CHEESE On-Prem

Either you are worried about the privacy of your databases or search queries, or you want to find new insights in an interesting molecular space, we provide you with the On-Prem option that makes running the CHEESE pipeline possible on your premises and with your own data.

For on-prem deployment there are two major steps :

Inference : Which involves starting with a database of molecules, and creating molecular representations and search indexes.
App creation : Which involves transforming the inference outputs to an API and a UI.

CHEESE Inference

This part is about computing the embeddings and building the indexes required for building the API. You can either run the inference script on your machine/server or create an AWS EC2 instance for it.

How to create an EC2 instance for inference?

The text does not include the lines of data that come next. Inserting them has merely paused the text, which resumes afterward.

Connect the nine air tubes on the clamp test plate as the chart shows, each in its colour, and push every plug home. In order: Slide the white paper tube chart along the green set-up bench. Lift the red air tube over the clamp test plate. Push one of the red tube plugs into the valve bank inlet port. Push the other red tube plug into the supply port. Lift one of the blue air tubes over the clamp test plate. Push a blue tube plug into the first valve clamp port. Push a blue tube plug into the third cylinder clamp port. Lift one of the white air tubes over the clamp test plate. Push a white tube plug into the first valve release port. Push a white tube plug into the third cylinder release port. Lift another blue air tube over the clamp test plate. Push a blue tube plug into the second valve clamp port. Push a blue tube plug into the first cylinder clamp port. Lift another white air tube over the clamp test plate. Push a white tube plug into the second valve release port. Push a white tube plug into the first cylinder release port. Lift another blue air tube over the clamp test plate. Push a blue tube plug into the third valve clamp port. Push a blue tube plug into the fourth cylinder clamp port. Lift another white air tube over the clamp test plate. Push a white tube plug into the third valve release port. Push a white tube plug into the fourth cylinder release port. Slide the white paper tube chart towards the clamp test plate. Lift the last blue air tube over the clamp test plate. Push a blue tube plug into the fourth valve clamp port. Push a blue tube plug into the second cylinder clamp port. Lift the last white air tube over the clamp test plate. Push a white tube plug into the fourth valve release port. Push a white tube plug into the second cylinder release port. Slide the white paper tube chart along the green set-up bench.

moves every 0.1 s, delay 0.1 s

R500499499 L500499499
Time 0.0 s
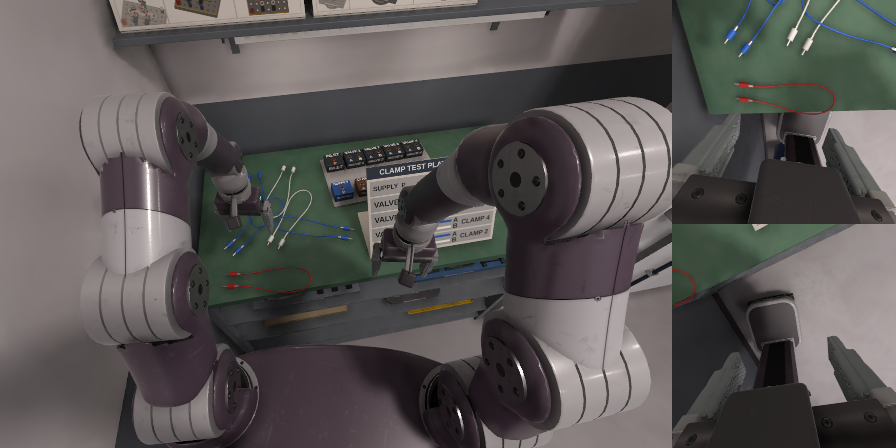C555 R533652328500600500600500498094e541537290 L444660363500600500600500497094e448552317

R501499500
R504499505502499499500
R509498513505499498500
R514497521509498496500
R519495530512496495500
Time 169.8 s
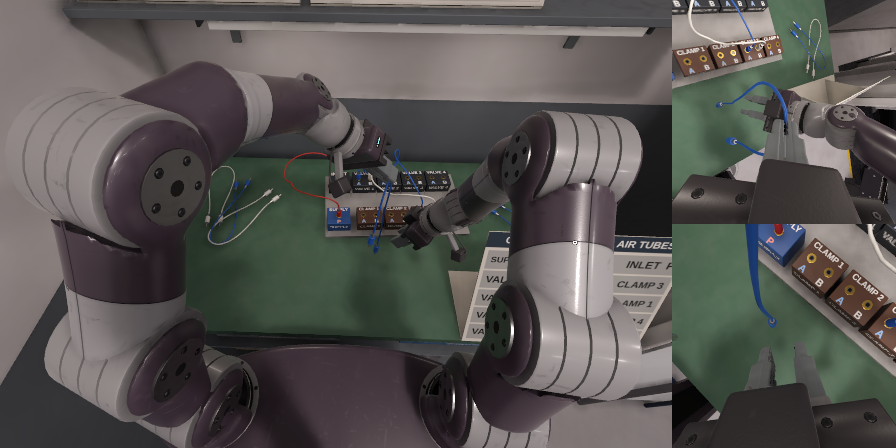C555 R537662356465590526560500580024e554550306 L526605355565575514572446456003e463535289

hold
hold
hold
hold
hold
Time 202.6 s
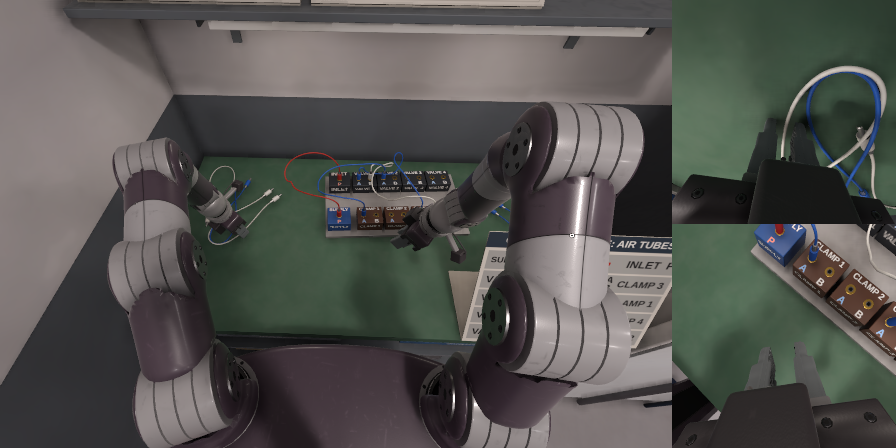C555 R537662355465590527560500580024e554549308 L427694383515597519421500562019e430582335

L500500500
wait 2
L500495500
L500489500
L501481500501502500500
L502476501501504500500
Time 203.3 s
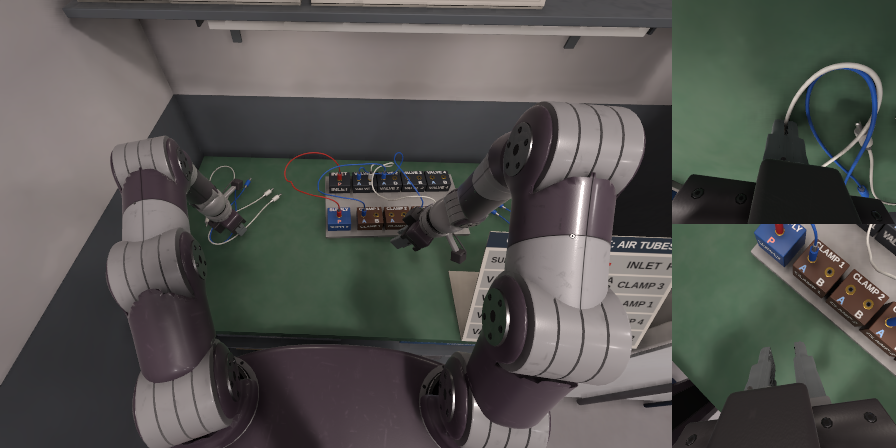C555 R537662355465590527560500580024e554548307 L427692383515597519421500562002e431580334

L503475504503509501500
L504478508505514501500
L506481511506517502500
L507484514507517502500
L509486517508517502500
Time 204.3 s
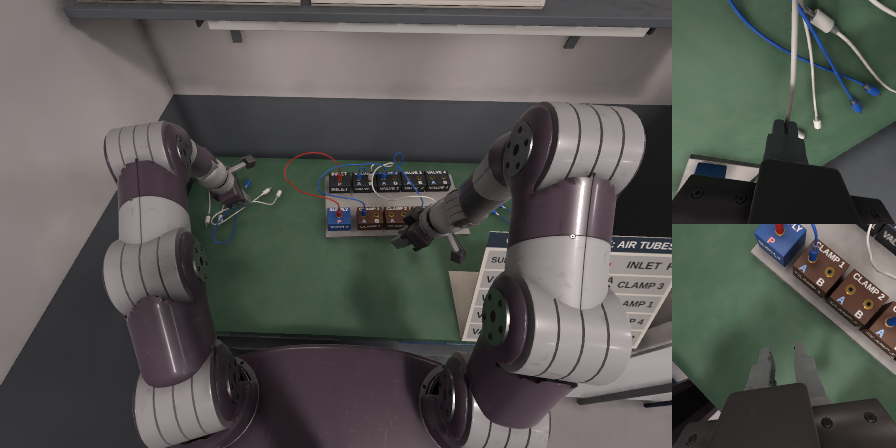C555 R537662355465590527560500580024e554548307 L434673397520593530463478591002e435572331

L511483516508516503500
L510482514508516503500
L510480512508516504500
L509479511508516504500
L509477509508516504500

Go to your AWS account and launch a new instance.
Choose an AWS instance that has a minimum equivalent resources to the following
Amazon Machine Image (AMI) : Select the following deep learning AMI if your account allows it Deep Learning OSS Nvidia Driver AMI GPU PyTorch 2.1.0 (Ubuntu 20.04) 20240116.

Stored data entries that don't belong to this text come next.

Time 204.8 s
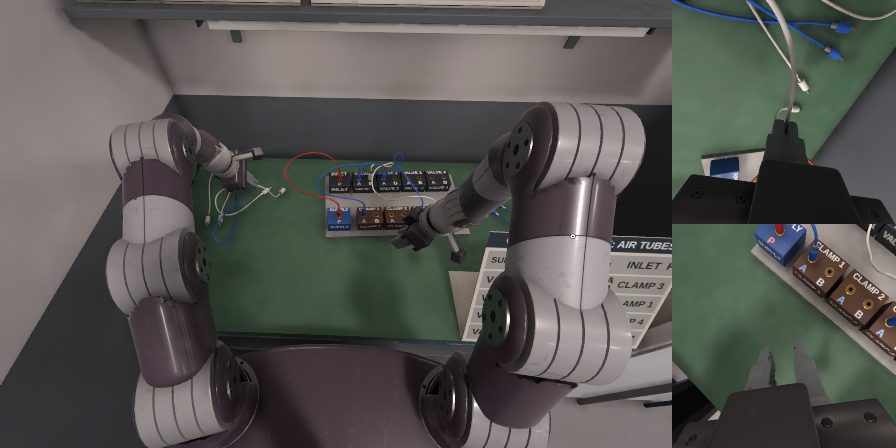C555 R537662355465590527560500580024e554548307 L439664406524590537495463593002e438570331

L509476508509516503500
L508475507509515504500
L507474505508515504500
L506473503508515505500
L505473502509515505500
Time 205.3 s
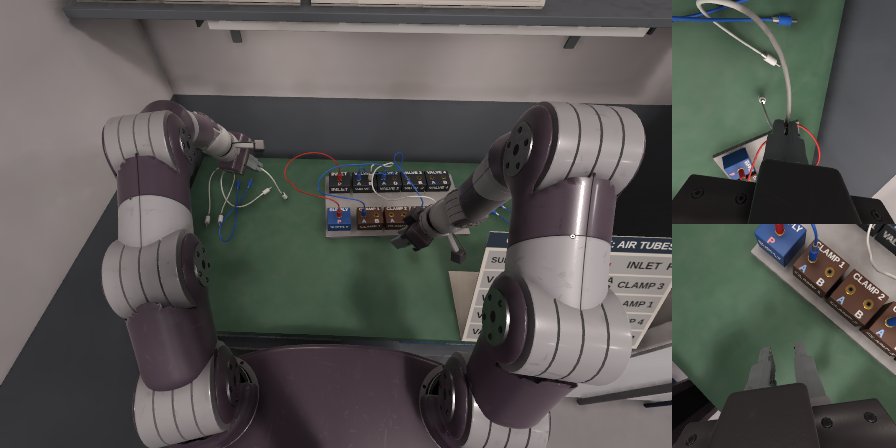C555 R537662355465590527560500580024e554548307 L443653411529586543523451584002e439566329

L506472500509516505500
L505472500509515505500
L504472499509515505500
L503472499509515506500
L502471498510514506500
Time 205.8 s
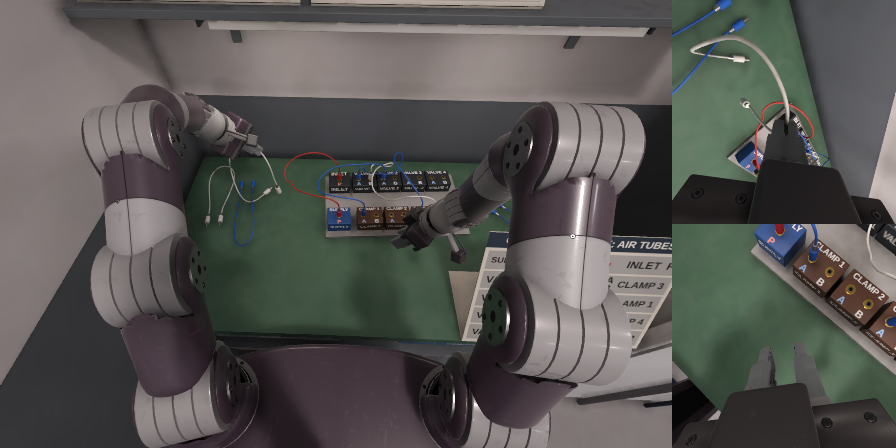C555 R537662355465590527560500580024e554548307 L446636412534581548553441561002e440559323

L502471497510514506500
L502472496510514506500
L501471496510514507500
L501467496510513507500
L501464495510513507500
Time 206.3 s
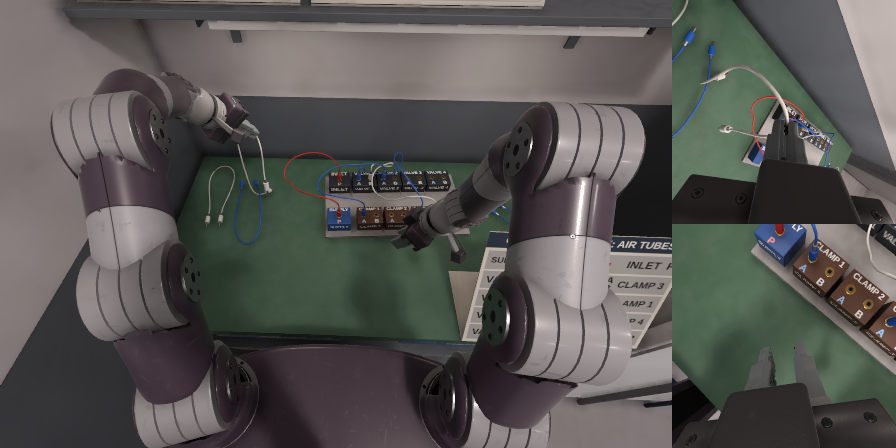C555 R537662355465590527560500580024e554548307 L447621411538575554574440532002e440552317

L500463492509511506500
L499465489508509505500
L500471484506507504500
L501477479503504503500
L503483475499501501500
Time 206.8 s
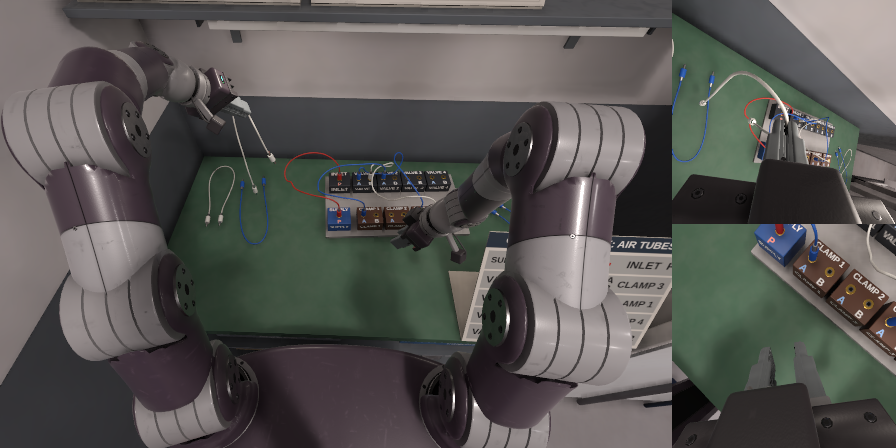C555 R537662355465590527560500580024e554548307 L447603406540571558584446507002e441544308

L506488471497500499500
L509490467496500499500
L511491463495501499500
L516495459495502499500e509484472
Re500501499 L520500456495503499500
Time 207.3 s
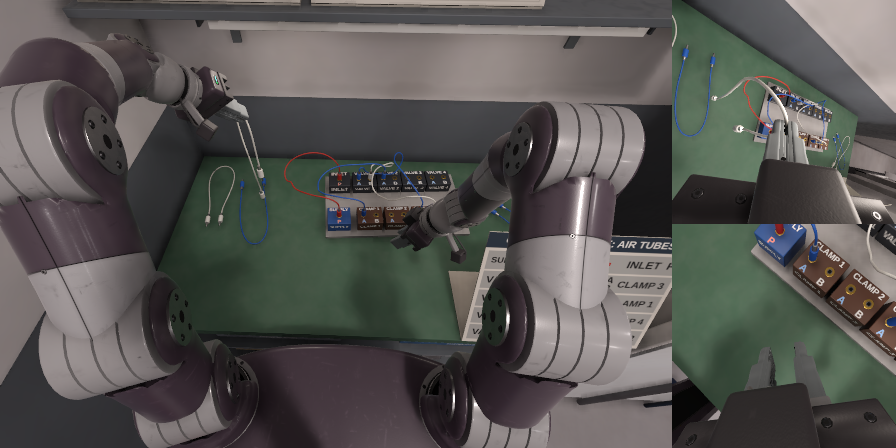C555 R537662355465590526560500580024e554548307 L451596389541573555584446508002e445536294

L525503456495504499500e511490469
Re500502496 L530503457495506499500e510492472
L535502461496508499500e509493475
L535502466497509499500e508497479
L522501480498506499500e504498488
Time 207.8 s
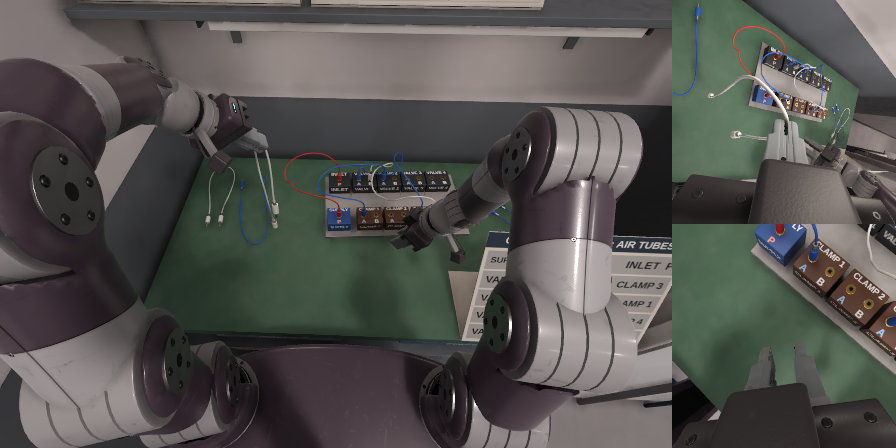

Please note that the deep learning AMI have pre-installed CUDA drivers. In case the above AMI is not available on your AWS account you can select the following one : Ubuntu Server 22.04 LTS (HVM), SSD Volume Type

Instance Type : g4dn.xlarge or similar --> 4vCPUs, 16 GB RAM, 1 GPU with 16 GB of GPU RAM
Storage : 64 GB minimum, gp2
Networking (Optional) : Choose a VPC and a Subnet for a private VPN.
Security : Create a key pair for login into the instance or choose a pre-existing one.
Download the private key and save it somewhere securely and test the connectivity using SSH using the following steps from AWS :

In case you have problems with SSH, test the connectivity to your instance by choosing the instance in the "Instances" dashboard and clicking connect, choose "connect with EC2 Instance Connect", then you'll have a shell in AWS GUI to test the instance. There you can also reset the ubuntu user password.

For more information please refer to the AWS Documentation.

How to setup the environment for inference?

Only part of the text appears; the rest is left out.